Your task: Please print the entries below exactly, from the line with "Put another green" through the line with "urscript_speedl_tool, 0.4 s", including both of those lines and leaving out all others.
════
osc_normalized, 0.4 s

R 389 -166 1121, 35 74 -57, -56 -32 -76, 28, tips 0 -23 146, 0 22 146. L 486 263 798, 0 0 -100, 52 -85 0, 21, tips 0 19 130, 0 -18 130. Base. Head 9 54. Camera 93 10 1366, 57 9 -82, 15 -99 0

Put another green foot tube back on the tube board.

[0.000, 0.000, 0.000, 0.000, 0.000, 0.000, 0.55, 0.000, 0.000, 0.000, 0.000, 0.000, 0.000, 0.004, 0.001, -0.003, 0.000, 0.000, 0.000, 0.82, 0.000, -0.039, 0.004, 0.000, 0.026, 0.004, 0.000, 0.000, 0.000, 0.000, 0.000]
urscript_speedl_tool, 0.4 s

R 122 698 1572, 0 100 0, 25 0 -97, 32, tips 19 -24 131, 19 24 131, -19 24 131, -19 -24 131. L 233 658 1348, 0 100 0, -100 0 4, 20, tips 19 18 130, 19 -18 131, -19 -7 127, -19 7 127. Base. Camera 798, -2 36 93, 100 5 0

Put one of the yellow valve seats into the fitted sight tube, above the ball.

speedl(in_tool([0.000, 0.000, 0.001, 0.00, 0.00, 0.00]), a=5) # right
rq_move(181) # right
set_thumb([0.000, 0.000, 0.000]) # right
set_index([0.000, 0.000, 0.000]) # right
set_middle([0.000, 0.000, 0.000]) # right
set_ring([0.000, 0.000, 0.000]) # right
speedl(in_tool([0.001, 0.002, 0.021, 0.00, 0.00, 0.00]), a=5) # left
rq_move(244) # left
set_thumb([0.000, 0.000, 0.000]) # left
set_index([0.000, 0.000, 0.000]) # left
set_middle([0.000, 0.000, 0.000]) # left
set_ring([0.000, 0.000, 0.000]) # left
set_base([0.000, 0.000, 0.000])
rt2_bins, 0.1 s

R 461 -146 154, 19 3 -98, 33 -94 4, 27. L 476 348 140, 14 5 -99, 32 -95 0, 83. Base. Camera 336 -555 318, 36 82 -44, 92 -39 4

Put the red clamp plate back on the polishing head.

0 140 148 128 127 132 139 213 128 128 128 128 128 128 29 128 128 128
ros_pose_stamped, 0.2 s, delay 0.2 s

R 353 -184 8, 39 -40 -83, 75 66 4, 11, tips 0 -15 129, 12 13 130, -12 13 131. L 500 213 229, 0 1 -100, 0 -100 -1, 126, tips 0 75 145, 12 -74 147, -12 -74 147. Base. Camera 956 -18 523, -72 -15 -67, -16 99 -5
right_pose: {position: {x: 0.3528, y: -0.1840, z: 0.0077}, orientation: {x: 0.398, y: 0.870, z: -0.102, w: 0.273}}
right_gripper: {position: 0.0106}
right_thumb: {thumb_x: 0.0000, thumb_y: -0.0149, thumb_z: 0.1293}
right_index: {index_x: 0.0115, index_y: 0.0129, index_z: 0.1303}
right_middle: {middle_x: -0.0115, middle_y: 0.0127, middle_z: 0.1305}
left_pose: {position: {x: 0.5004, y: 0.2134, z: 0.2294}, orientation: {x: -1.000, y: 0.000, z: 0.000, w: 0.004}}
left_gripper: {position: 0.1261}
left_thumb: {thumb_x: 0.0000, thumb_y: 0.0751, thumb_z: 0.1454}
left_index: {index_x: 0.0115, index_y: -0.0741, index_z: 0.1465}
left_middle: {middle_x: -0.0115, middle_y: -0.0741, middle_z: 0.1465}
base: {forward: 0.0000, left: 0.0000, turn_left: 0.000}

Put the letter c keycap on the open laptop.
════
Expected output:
Put another green foot tube back on the tube board.

[0.000, 0.000, 0.000, 0.000, 0.000, 0.000, 0.55, 0.000, 0.000, 0.000, 0.000, 0.000, 0.000, 0.004, 0.001, -0.003, 0.000, 0.000, 0.000, 0.82, 0.000, -0.039, 0.004, 0.000, 0.026, 0.004, 0.000, 0.000, 0.000, 0.000, 0.000]
urscript_speedl_tool, 0.4 s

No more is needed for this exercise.